You will notice an assertion error raised if your tensorflow version is out of data(i.e., later than version 2.0.0), hence you will need to update tensorflow.

Now we will define a simple four-layer sequencial classification model with keras. The first layer flattens the imagine by scaling the input data without affecting the batch size. Then we implement a regular densely-connected Neural Network as the next layer. The dense function essentially implements output = activation(dot(input, kernel) + bias). For keras, we need to give it the dimensions of the output sequence, and the activation function(in our case we will use relu for the second layer in the sequence and later softmax in the fourth layer). The third layer is a Dropout layer that randomly sets some input units to 0 to prevent overfitting. The inputs unchanged are scaled up such that the sum over all inputs is unchanged. The frequency of this manipulation of inputs is set as the rate, to achieve the unchanged cumulative sum of the inputs, the unchanged inputs are scaled up by 1/(1 - rate). The fourth layer us another dense layer with a softmax activation function.

```
model = keras.models.Sequential([
keras.layers.Flatten(input_shape=(28, 28)),
keras.layers.Dense(32, activation='relu'),
keras.layers.Dropout(0.2),
keras.layers.Dense(10, activation='softmax')
])
# Configure the model for training
model.compile(optimizer='adam',loss='sparse_categorical_crossentropy',
metrics=['accuracy'])
```

Be sure to check the tensorflow website for the full documentation of these functions.

## Training the Model

Now, we are going to load and prepare our data, and use it to train our model.

```
# Load Training Data
(train_images, train_labels), _ = keras.datasets.fashion_mnist.load_data()
train_images = train_images / 255.0
# Define the Keras TensorBoard callback.
logdir="logs/fit/" + datetime.now().strftime("%Y%m%d-%H%M%S")
tensorboard_callback = keras.callbacks.TensorBoard(log_dir=logdir)
# Train the model.
model.fit(train_images, train_labels, batch_size=64, epochs=5,
callbacks=[tensorboard_callback])
```

This will take a little while depending on your data, and or the number of epochs set. Feel free to go make yourself a coffee or stretch!
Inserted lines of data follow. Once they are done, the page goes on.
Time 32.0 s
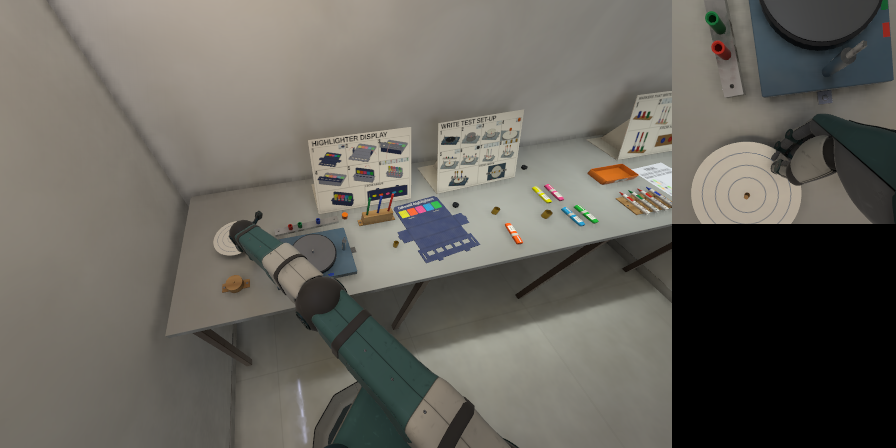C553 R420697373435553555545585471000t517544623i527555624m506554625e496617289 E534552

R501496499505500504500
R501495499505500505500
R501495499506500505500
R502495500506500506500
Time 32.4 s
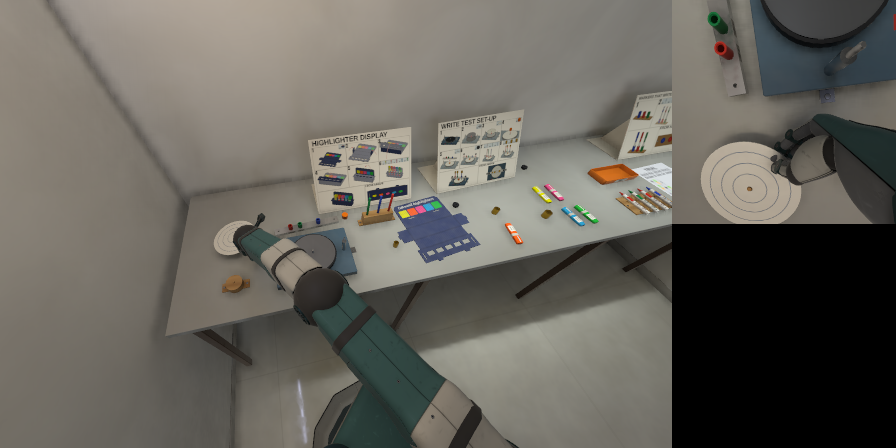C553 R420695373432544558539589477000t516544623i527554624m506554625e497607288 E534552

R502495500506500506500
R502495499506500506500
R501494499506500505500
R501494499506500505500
## Visualizing the Model with TensorBoard

If you havent already, quickly install tensorbaord with a the command 'pip install tensorboard', or else we will get an error when we try to launch tensorboard. In your notebook, we will now launch tensorboard using the command `Python %tensorboard --logdir logs`

. At the top, navigate to the Graphs dashboard. This where the overall graph of the model will be.
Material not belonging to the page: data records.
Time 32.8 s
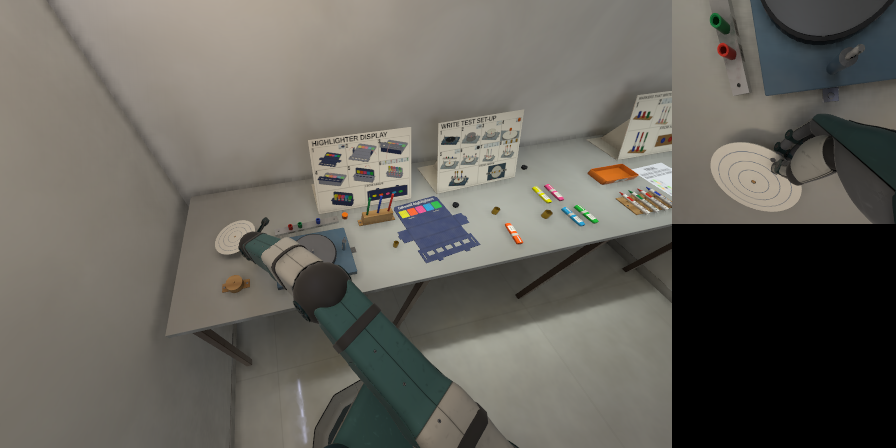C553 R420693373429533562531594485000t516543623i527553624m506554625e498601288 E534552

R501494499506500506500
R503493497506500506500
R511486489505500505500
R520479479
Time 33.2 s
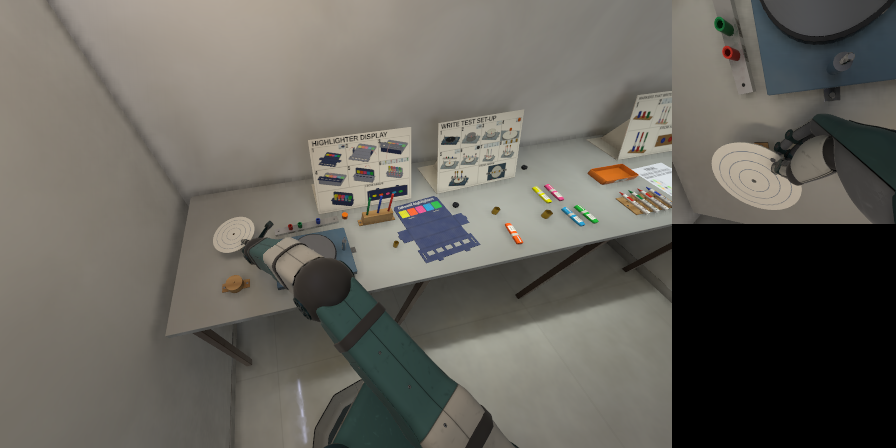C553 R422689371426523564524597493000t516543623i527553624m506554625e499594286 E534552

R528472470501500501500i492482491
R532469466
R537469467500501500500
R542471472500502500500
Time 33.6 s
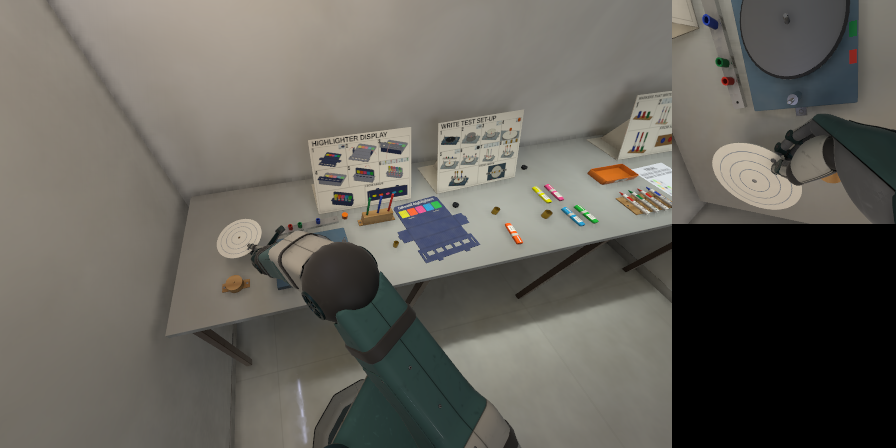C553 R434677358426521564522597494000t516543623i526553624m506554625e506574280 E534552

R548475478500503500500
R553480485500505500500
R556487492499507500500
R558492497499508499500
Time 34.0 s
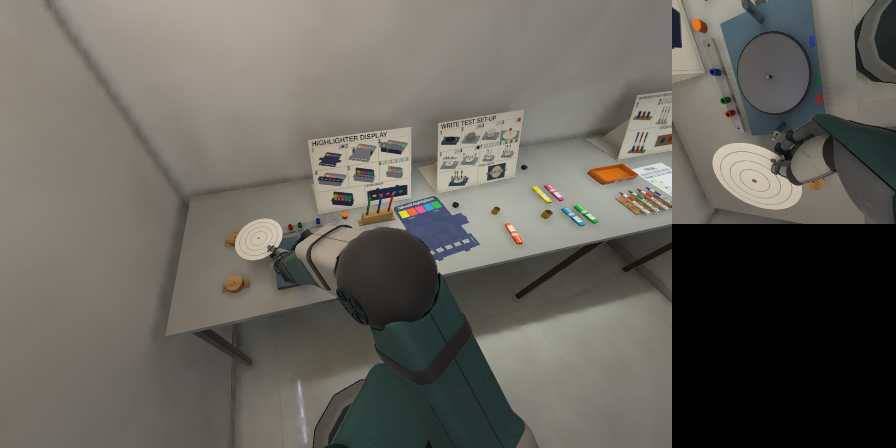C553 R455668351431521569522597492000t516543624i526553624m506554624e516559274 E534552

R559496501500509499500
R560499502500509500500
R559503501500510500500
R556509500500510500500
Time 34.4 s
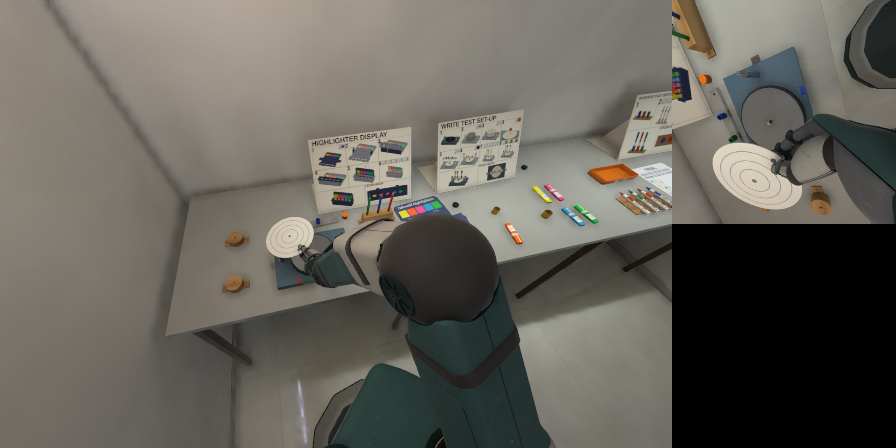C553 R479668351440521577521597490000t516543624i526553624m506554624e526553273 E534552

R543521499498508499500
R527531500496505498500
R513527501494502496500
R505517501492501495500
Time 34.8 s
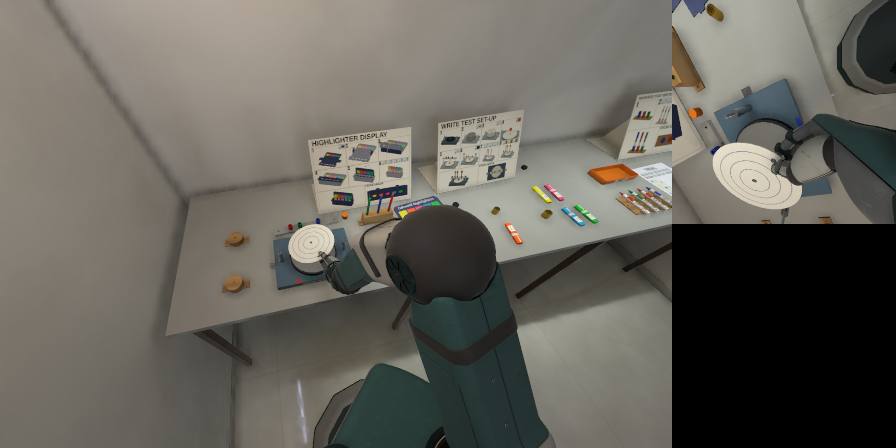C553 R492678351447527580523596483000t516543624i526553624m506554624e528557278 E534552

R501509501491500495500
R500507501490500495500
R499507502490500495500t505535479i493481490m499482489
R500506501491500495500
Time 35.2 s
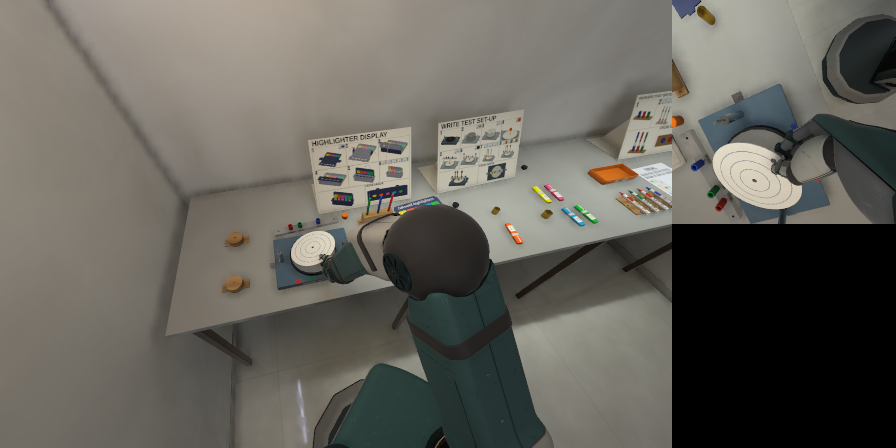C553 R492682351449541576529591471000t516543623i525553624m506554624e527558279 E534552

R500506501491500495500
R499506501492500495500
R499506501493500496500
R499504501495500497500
See below, the graph of our model.

You can see that this clearly maps out our keras model but note that, the flow of data is from bottom to top. You can scroll to zoom, drag to pan and to open nodes you can double click them as shown below.

By default, tensorboard opens the Op-Level graph when it loads. As you can see, the Op-Level graph shows the execution of the code, but sometimes we want to see the model itself. That can be seen through the conceptual graph. To see the conceptual graph, on the left of the screen select keras on the list of tag options. You should now be able to toggle conceptual under graph type and see "sequencial". Remember our keras model was a 4 node sequencial model. Double clickling this should confirm the nature of the design of our model. Remember to read from botton to top.

# Conclusion

In this article at OpenGenus, we have highlighted the need to visualize our models to produce more efficient code, to understand and visualize the execution of our models and to be able to tune and inspect tensors and other parameters during the course of the execution of out training model.

As a bonus, maybe without realizing, we have also explored the implementation of a keras sequencial model for classification. We defined the dense node, the flatten node and the drop out node.

We then used tensorboard to visualize our code and zoom into suspecious nodes for inspection. In the case where we want to isolate our model itself, we know how to toggle to the conceptual graph and do so.

I encourage exploring other visualizers like netron at `netron.app`

, to see which one seems more comfortable for you and your team.